感到脖子丝丝凉意,花君侯吓得面如土色。他这一生出身就注定是继承花府,没有经历过什么生死,头一次感觉到和死亡擦肩,他发须直竖,身后汗如雨下,瑟瑟发抖,大失仪态。
“你……你……你要弑杀花城侯么?”
“来人啊!快把她拿下!”花晏尖声叫起来,慌乱无比。
花渡瞥了他一眼,翻手又是一片叶子,浅浅刺入他的睡穴。
花晏一震,瘫软在地,昏睡了过去。
“晏儿!”花君侯怒瞪花渡,满目血红,“你杀了他!你杀了本侯的公子!”
“他没死,杀了他有违天道。君侯,你好自为之,莫要触怒神明,才后悔莫及。”花渡勾起冷冷的笑,扫过堂中众人,右手翻出一把粉末来,挥洒半空,微风吹送,每个人都将粉末呼吸进了肺腑。
“忘了这件事,只是如果再犯,纵使是天道护你们……”花渡眸光寒冽,“也无济于事。”
众人迷迷糊糊地睡了过去,倒了一地。
花询做了一个梦。
但是这回她并没有在梦中,反而她清楚感觉到自己游离在梦境之外。就像是孤魂看着世间,她感觉得到梦境,但是无法融入梦境之中。梦里她听见有人喊着她的名,一声一声,很轻柔,像花瓣轻轻落在她的心头。
一片寂静黑暗之中
“阿镜,你疼么?”
“……阿镜,你不要看!”
“阿镜,你当真不信我?”
“我愿意接受天罚,剥离神骨,堕入轮回,拔除情丝,永生永世,与花镜——死生不见。”
花询的心慢慢往下沉。她无比沉重,又觉得平静。
“我替你。”花询发不出声音,无声地开合唇齿,“让我替你。”
“不就是九生九世吗?你是神仙,眨眼就过了,怕什么!”她恍恍惚惚之间,听见了花岸的声音。
“她快醒了,你先去把花府上下的记忆都消除掉罢。”
“嘿!我说花解语,神仙了不起啊!就知道使唤人!”花岸的声音渐行渐远,直到消失不见。
花渡为花询掖好被子,坐在榻边的椅子上守着她,眼睛一眨也不眨。
花询的眼皮动了动,那乌黑卷长的睫毛颤了颤,缓缓睁开。
她迷离的眼神撞进花渡的眸子里,,与那双一如既往的清澈温柔眼眸对视。
“疼……”花询嘶哑着嗓子开口,感觉额头很烫,喉咙像是被烧着一样。她委屈地对花渡开口道。

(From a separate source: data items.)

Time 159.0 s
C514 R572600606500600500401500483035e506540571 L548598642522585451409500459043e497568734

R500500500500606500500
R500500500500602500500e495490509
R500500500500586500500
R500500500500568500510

“还疼?”花渡脸上露出疑惑,但那一瞬间又收了回去,她叹了一口气道,“我去给你倒水罢。”起身往桌子那边去。
花询趁此机会,审视了一下自己。她身上的衣服已经被换下来了,伤口处也没有疼感,看起来应该是被处理过了。麻木的腿动弹不得,背后的伤口隐隐作痛,但是已经比被打的时候好太多了。花询倒趴着,有些难受又不敢乱动,怕伤口扯开。